I've also used Shiny to construct fairly complicated web apps, with dashboards (using shinydashboard). It's very good, up to a point.
I keep banging my head against issues around persistent data storage and app customisation at a user level. Unless one pays for Shiny Server Pro, the free Shiny Server doesn't support user authentication. Hosting on shinyapps.io doesn't really support persistent user data, unless it's offloaded elsewhere such as Dropbox or a remote SQL database, which brings into play a bunch of security questions.
Shiny is good, but not quite yet outstanding.
I was really interested in an article I read recently about using jQuery.ui widgets and R to build interactive web app.[1] I'm keen to explore this as a potential way forward.

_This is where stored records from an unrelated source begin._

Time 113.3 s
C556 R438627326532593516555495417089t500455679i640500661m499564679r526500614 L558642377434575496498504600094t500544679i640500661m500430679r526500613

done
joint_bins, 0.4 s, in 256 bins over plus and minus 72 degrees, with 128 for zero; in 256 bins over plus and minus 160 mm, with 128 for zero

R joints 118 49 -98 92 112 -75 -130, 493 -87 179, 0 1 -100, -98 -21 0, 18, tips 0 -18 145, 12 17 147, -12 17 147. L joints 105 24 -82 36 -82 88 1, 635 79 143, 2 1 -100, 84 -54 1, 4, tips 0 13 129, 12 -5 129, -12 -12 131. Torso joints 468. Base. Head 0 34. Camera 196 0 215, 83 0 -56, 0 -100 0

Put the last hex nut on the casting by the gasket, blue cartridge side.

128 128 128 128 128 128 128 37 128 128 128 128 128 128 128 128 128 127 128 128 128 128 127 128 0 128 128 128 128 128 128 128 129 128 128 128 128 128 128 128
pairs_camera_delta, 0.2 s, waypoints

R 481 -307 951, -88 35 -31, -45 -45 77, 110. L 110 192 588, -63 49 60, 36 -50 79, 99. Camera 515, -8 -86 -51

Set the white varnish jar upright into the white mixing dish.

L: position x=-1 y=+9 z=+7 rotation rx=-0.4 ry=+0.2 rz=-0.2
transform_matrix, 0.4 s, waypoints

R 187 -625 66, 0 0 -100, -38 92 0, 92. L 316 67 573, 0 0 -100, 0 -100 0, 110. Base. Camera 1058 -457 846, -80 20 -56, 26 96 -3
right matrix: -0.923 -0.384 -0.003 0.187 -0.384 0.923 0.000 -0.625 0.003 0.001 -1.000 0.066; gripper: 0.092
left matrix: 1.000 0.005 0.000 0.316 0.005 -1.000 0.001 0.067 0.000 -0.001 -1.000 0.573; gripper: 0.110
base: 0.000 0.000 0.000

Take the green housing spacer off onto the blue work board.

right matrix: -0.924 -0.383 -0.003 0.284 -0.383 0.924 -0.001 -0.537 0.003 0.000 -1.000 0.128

That's interesting to know. The reason shinydashboard or something else a nice is because the data scientist can work on his own. Expecting him to learn js would be a dead end.
I am willing to bet that he would rather use R api and excel to build a dashboard, rather than anything else.
If you just want a personal or internal dashboard, then Shiny is a good solution, but you will need to deal with setting up and managing Shiny Server. If you don't care about the world viewing the dashboard, or can afford a small fee each month, then shinyapps.io is a decent solution.
I just wanted to point out that there are limitations with this route, when the apps start to become more complex, with multiple users, various access permissions and personalisation requirements.